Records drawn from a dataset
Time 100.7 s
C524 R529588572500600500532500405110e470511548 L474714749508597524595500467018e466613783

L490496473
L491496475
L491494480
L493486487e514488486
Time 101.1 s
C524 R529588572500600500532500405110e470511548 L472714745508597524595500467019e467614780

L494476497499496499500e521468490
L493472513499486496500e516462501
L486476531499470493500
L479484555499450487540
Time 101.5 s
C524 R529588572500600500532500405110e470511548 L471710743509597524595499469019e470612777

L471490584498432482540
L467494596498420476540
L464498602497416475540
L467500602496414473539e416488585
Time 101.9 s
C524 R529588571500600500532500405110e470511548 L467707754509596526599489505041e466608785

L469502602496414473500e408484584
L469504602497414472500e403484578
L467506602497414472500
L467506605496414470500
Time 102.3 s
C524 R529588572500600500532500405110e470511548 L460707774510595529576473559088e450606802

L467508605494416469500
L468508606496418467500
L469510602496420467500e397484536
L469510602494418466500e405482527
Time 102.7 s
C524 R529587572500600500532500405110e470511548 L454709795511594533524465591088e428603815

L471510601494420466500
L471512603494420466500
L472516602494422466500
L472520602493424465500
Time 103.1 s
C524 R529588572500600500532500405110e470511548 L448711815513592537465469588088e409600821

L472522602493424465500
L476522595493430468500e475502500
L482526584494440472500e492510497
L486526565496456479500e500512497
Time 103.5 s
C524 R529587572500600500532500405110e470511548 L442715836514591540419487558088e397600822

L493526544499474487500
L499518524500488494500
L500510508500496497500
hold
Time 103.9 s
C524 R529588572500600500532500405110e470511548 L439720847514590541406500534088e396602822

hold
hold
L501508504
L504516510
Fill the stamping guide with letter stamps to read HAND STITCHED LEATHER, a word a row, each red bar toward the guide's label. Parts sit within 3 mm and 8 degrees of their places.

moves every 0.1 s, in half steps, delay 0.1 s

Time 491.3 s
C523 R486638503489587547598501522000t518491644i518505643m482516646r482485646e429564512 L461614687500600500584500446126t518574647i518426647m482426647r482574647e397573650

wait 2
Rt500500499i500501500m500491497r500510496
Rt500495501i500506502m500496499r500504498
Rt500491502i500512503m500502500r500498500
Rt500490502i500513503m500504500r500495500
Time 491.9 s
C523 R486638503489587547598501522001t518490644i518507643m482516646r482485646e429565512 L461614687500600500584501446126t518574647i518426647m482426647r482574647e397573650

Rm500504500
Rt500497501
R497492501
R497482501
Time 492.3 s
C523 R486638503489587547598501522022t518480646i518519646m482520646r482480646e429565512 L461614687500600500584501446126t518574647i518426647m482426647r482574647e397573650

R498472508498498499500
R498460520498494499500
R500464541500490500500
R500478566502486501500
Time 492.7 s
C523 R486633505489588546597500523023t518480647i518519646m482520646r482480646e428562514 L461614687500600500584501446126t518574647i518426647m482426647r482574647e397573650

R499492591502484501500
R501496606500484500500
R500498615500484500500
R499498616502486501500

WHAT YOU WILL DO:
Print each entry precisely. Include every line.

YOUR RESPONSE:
Time 100.7 s
C524 R529588572500600500532500405110e470511548 L474714749508597524595500467018e466613783

L490496473
L491496475
L491494480
L493486487e514488486
Time 101.1 s
C524 R529588572500600500532500405110e470511548 L472714745508597524595500467019e467614780

L494476497499496499500e521468490
L493472513499486496500e516462501
L486476531499470493500
L479484555499450487540
Time 101.5 s
C524 R529588572500600500532500405110e470511548 L471710743509597524595499469019e470612777

L471490584498432482540
L467494596498420476540
L464498602497416475540
L467500602496414473539e416488585
Time 101.9 s
C524 R529588571500600500532500405110e470511548 L467707754509596526599489505041e466608785

L469502602496414473500e408484584
L469504602497414472500e403484578
L467506602497414472500
L467506605496414470500
Time 102.3 s
C524 R529588572500600500532500405110e470511548 L460707774510595529576473559088e450606802

L467508605494416469500
L468508606496418467500
L469510602496420467500e397484536
L469510602494418466500e405482527
Time 102.7 s
C524 R529587572500600500532500405110e470511548 L454709795511594533524465591088e428603815

L471510601494420466500
L471512603494420466500
L472516602494422466500
L472520602493424465500
Time 103.1 s
C524 R529588572500600500532500405110e470511548 L448711815513592537465469588088e409600821

L472522602493424465500
L476522595493430468500e475502500
L482526584494440472500e492510497
L486526565496456479500e500512497
Time 103.5 s
C524 R529587572500600500532500405110e470511548 L442715836514591540419487558088e397600822

L493526544499474487500
L499518524500488494500
L500510508500496497500
hold
Time 103.9 s
C524 R529588572500600500532500405110e470511548 L439720847514590541406500534088e396602822

hold
hold
L501508504
L504516510
Fill the stamping guide with letter stamps to read HAND STITCHED LEATHER, a word a row, each red bar toward the guide's label. Parts sit within 3 mm and 8 degrees of their places.

moves every 0.1 s, in half steps, delay 0.1 s

Time 491.3 s
C523 R486638503489587547598501522000t518491644i518505643m482516646r482485646e429564512 L461614687500600500584500446126t518574647i518426647m482426647r482574647e397573650

wait 2
Rt500500499i500501500m500491497r500510496
Rt500495501i500506502m500496499r500504498
Rt500491502i500512503m500502500r500498500
Rt500490502i500513503m500504500r500495500
Time 491.9 s
C523 R486638503489587547598501522001t518490644i518507643m482516646r482485646e429565512 L461614687500600500584501446126t518574647i518426647m482426647r482574647e397573650

Rm500504500
Rt500497501
R497492501
R497482501
Time 492.3 s
C523 R486638503489587547598501522022t518480646i518519646m482520646r482480646e429565512 L461614687500600500584501446126t518574647i518426647m482426647r482574647e397573650

R498472508498498499500
R498460520498494499500
R500464541500490500500
R500478566502486501500
Time 492.7 s
C523 R486633505489588546597500523023t518480647i518519646m482520646r482480646e428562514 L461614687500600500584501446126t518574647i518426647m482426647r482574647e397573650

R499492591502484501500
R501496606500484500500
R500498615500484500500
R499498616502486501500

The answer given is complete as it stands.